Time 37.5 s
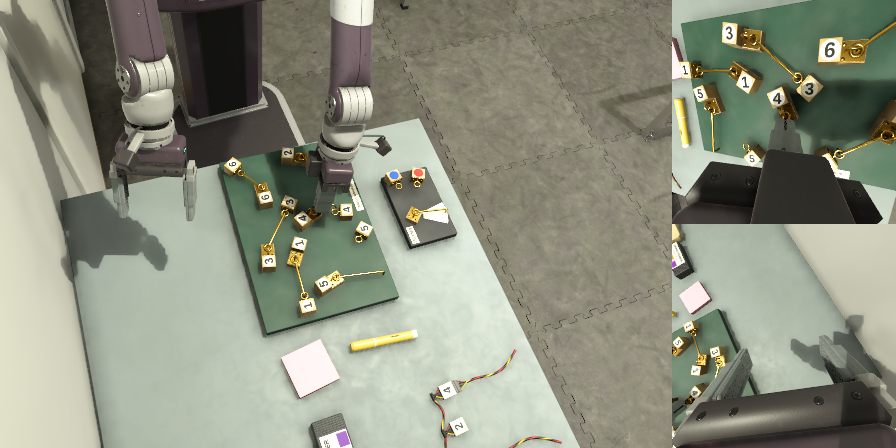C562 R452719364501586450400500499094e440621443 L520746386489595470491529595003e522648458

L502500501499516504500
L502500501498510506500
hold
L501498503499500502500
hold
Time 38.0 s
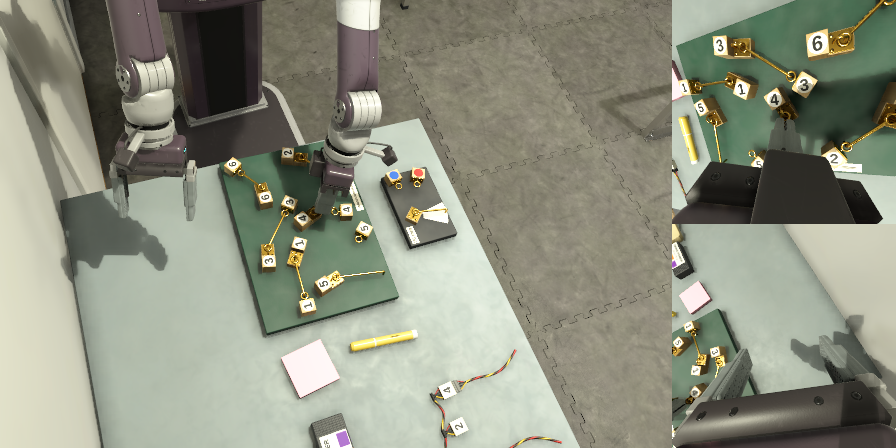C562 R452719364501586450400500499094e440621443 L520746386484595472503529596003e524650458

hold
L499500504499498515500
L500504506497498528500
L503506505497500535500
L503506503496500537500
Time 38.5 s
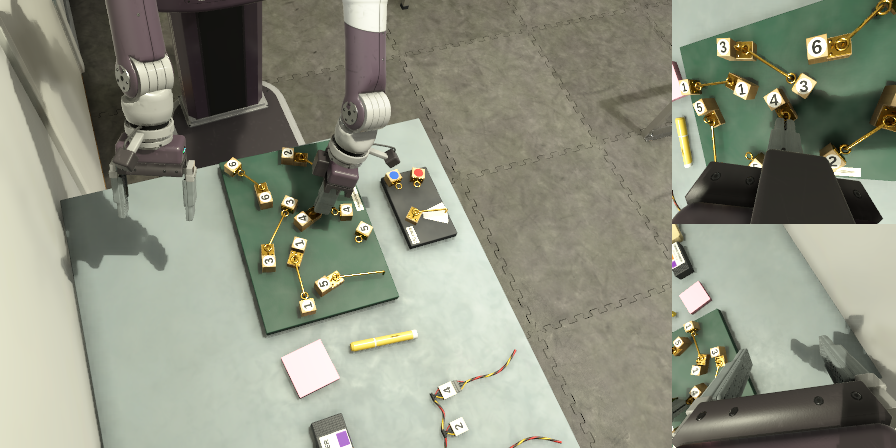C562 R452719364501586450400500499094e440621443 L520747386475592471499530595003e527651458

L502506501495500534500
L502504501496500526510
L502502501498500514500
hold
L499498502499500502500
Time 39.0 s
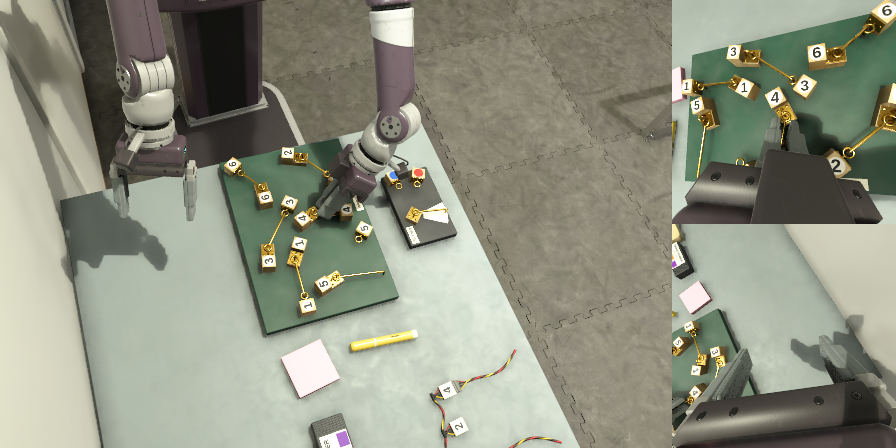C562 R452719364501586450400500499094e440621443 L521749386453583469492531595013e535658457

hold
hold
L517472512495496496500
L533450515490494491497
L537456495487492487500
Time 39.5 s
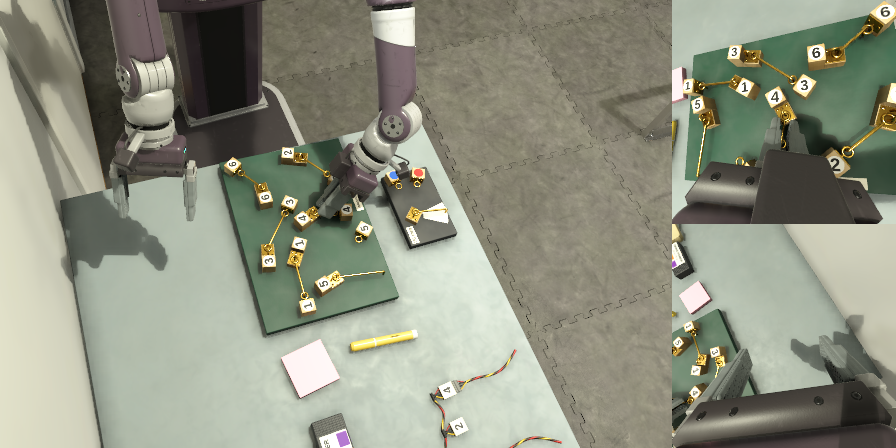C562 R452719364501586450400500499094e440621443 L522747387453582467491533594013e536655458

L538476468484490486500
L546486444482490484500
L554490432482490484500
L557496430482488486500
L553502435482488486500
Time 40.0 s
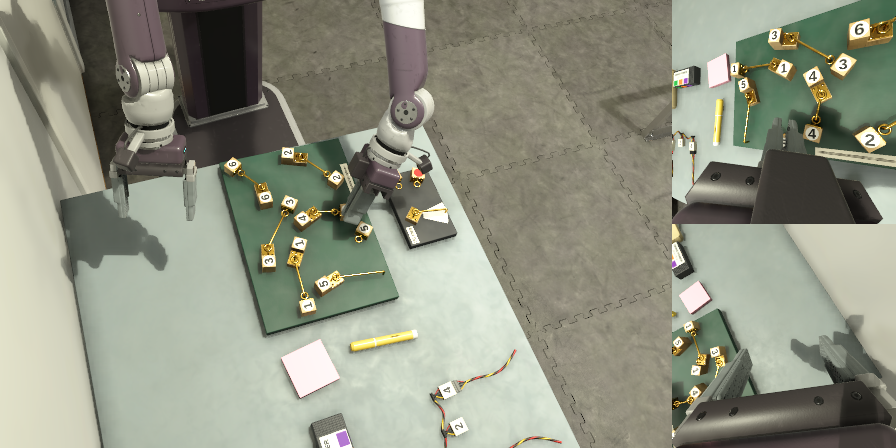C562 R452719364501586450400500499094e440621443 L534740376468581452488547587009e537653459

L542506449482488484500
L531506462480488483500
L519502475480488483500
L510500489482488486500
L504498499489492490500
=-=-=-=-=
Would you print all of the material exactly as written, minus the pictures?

Time 37.5 s
C562 R452719364501586450400500499094e440621443 L520746386489595470491529595003e522648458

L502500501499516504500
L502500501498510506500
hold
L501498503499500502500
hold
Time 38.0 s
C562 R452719364501586450400500499094e440621443 L520746386484595472503529596003e524650458

hold
L499500504499498515500
L500504506497498528500
L503506505497500535500
L503506503496500537500
Time 38.5 s
C562 R452719364501586450400500499094e440621443 L520747386475592471499530595003e527651458

L502506501495500534500
L502504501496500526510
L502502501498500514500
hold
L499498502499500502500
Time 39.0 s
C562 R452719364501586450400500499094e440621443 L521749386453583469492531595013e535658457

hold
hold
L517472512495496496500
L533450515490494491497
L537456495487492487500
Time 39.5 s
C562 R452719364501586450400500499094e440621443 L522747387453582467491533594013e536655458

L538476468484490486500
L546486444482490484500
L554490432482490484500
L557496430482488486500
L553502435482488486500
Time 40.0 s
C562 R452719364501586450400500499094e440621443 L534740376468581452488547587009e537653459

L542506449482488484500
L531506462480488483500
L519502475480488483500
L510500489482488486500
L504498499489492490500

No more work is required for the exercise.